The insect peritrophic matrix and vertebrate mucusal layer share also defensive proteins such as mucins. Our studies revealed presence of different types of insect intestinal mucins based on their structural domain organizations in the lepidopteran models. A type denoted “complex mucins” associated with the bertha armyworm peritrophic matrix are targeted during baculovirus infection by a metalloprotease encoded by the viral genome, while the “binary type mucins” are not. Such findings had great potential in terms of development of more effective baculoviruses via recombination technology. Indeed, our collaborators in Canada (Drs. Dwayne Hegedus, Martin Erlandson and David Theilmann) developed a recombinant baculovirus encoding the baculoviral metalloprotease and found that it was almost 4.5 times more effective than the wild strain baculovirus. We currently work on development of a new baculovirus formulation targeting the mucin functioning via chemical reagents. This formulation technology was already tested both in the laboratory and was found to significantly improve baculovirus efficacy up to 30-40%. Fundamentally, it could be applied to other lepidopteran hosts, as it targets the essential features of the common defense components of the lepidopteran peritrophic matrix. In particular, understanding the resistance mechanism of binary type mucins against metalloproteases is a current interest for us right now.

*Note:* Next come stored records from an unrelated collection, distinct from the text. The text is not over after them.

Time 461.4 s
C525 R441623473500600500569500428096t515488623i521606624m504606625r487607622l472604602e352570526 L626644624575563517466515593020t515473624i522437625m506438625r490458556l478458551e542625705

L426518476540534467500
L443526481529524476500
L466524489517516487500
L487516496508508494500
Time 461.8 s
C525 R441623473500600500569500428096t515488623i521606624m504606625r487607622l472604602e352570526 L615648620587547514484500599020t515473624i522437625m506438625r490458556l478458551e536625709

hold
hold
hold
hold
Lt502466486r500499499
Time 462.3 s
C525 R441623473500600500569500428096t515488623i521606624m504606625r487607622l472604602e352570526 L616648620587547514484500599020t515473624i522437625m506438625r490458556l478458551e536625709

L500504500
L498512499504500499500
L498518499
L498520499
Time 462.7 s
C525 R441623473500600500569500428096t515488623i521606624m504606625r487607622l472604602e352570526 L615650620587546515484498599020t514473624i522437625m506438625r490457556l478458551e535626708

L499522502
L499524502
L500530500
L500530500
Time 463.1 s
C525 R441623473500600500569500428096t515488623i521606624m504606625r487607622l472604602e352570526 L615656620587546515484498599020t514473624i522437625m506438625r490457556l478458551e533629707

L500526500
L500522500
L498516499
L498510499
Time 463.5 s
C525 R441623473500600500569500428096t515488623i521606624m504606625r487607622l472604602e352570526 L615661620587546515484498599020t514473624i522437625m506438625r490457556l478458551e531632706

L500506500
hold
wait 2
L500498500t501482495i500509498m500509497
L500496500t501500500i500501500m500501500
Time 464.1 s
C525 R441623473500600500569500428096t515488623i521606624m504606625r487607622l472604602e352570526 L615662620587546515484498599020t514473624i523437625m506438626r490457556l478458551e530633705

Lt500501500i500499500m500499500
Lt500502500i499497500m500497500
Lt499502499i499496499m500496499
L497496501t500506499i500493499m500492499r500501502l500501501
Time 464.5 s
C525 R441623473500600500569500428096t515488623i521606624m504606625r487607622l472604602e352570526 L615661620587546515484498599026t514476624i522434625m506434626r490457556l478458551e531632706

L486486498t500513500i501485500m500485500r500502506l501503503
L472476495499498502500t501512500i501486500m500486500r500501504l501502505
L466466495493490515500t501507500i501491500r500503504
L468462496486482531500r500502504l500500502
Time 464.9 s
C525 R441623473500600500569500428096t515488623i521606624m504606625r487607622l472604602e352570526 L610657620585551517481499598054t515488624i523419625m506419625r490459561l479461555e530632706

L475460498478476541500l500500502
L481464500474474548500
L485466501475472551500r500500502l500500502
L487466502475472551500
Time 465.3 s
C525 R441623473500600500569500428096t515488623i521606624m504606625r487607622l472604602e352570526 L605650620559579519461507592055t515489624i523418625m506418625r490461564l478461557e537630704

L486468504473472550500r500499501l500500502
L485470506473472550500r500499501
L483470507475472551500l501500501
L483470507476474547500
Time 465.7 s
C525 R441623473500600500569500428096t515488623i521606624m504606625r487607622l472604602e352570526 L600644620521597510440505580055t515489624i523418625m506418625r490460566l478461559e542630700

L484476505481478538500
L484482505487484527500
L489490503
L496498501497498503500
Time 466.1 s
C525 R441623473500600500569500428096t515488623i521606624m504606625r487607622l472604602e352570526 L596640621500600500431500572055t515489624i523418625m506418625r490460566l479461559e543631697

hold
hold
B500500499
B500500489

Throughout the evolution’s convoluted steps; every organism that is sensitive to light must have acquired endogenously ticking clocks in order to exploit the good conditions of the day at the right times by anticipating them beforehand. Without a doubt, insects are among those many organisms that utilize their circadian clocks to ensure their survival. Many insects have another great weapon in their arsenal which renders them resistant towards adverse environmental conditions such as lack of daylight, detrimental temperatures and lack of adequate food. That particular state is called diapause. There are many cues, token stimuli, which can trigger the switch from the development pathway to the diapause pathway. These cues comprise inputs such as photoperiod, thermoperiod or food quantity. Although there are ample amount of cues out in nature, photoperiod is often the most crucial one. Leptinotarsa decemlineata which is a major pest of plants in the Solanaceae family exhibits robust photosensitivity while choosing the time of the diapause onset. There are many theories out there that tried to link the diapause behavior and circadian clocks. In this regards, establishments of circadian genes’ patterns in a beetle system is very promising as the insect shows a robust photosensitivity and unambiguous diapause behavior in order to overcome the tough winters under the soil.